“You each can play a critical role in this process by providing a qualified petitioner — one who has a clean record in prison, does not present a threat to public safety, and who is facing a life or near-life sentence that is excessive under current law — with the opportunity to get a fresh start,” Cole told the lawyers.
His remarks were part of a broader prison reform effort by the Justice Department. In August, Attorney General Eric H. Holder Jr. announced that low-level drug offenders with no connection to gangs or large-scale drug organizations would no longer be charged with offenses that called for severe mandatory sentences.
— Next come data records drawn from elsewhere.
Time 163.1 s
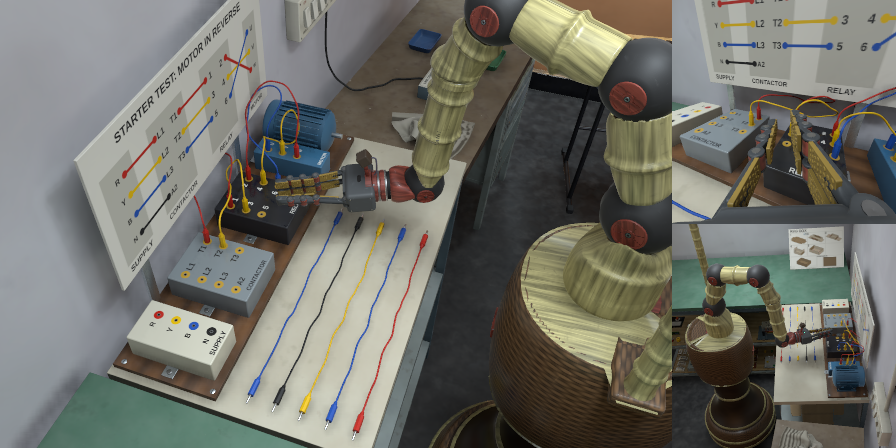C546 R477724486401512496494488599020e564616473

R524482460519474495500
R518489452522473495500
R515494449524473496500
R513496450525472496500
President Obama later commuted the sentences of eight inmates serving a long time for crack cocaine convictions.
Each of them had served at least 15 years and had been convicted before the 2010 Fair Sentencing Act, which sought to reduce the sentencing disparity between those convicted of crack and powder cocaine crimes.
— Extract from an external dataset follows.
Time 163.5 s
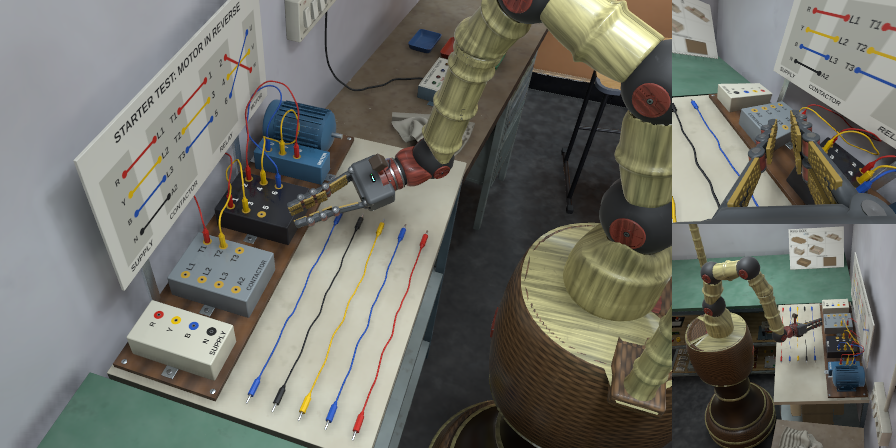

“The president’s grant of commutations for these eight individuals is only a first step,” Cole said Thursday. “There are more low-level, nonviolent drug offenders who remain in prison, and who would likely have received a substantially lower sentence if convicted of precisely the same offenses today.”
It’s unclear how many inmates could qualify for clemency, but thousands of federal inmates are serving time for crack cocaine offenses.
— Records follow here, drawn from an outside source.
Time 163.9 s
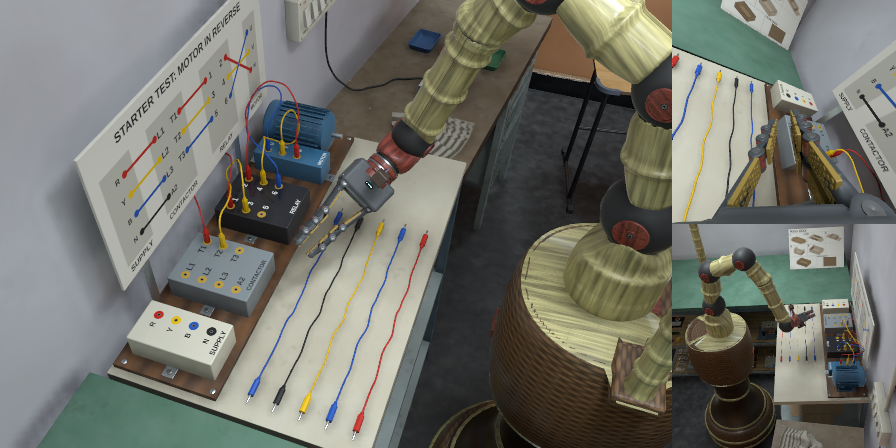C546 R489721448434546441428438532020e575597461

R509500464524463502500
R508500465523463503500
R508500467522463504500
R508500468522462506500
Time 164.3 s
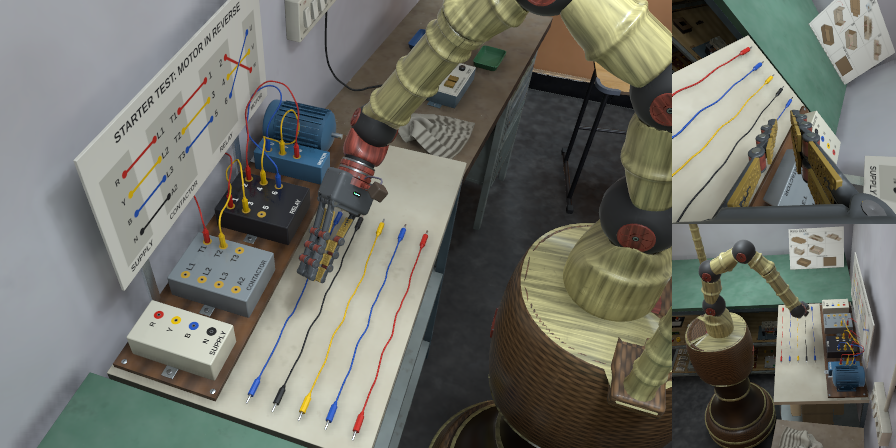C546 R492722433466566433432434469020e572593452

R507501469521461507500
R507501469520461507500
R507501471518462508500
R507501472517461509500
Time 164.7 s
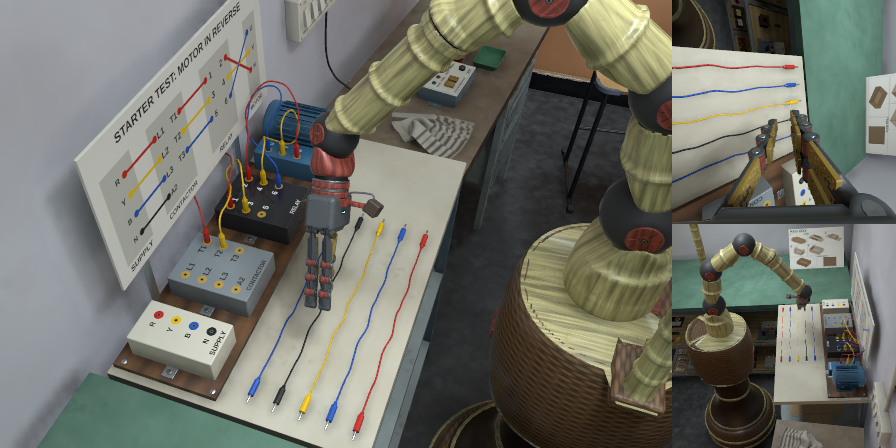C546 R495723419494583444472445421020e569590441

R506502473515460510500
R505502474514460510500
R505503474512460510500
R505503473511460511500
Civil liberties groups, including the American Civil Liberties Union, applauded Cole’s announcement.
“The Obama administration is taking an important step toward undoing the damage that extreme sentencing has done to so many in our criminal justice system,” said Laura W. Murphy, director of the ACLU’s Washington Legislative Office.
In other action Thursday on criminal justice reform, the Senate Judiciary Committee voted to advance a bill, sponsored by Sens. Mike Lee (R-Utah) and Richard J. Durbin (D-Ill.), that would reduce mandatory minimum sentences for federal drug offenders by half and allow 8,800 federal inmates imprisoned for crack cocaine crimes to return to court to seek punishments in line with the Fair Sentencing Act.
Sen. Charles E. Grassley (Iowa), the ranking Republican on the panel, called the legislation “a step backward.” In a statement, he cited a letter sent to Holder from the National Association of Assistant United States Attorneys that said “the merits of mandatory minimum sentences are abundantly clear.”
“They provide us leverage to secure cooperation from defendants. . . . They protect law-abiding citizens and help to hold crime in check,” the group said.
Julie Stewart, president of Families Against Mandatory Minimums, called the bill “bipartisan and reasonable” and said it would “save taxpayers billions of dollars by locking up fewer nonviolent drug offenders for shorter periods of time.”
Holder, testifying before the Senate Judiciary Committee on Wednesday, said federal prison costs represent one-third of the Justice Department budget. He called the enormous costs of overburdened prisons “a growing and potentially very dangerous problem.”
The cost of incarceration in the United States was $80 billion in 2010. The U.S. population has grown by about a third since 1980, but the federal prison population has increased by about 800 percent and federal prisons are operating at nearly 40 percent over capacity, Justice officials said.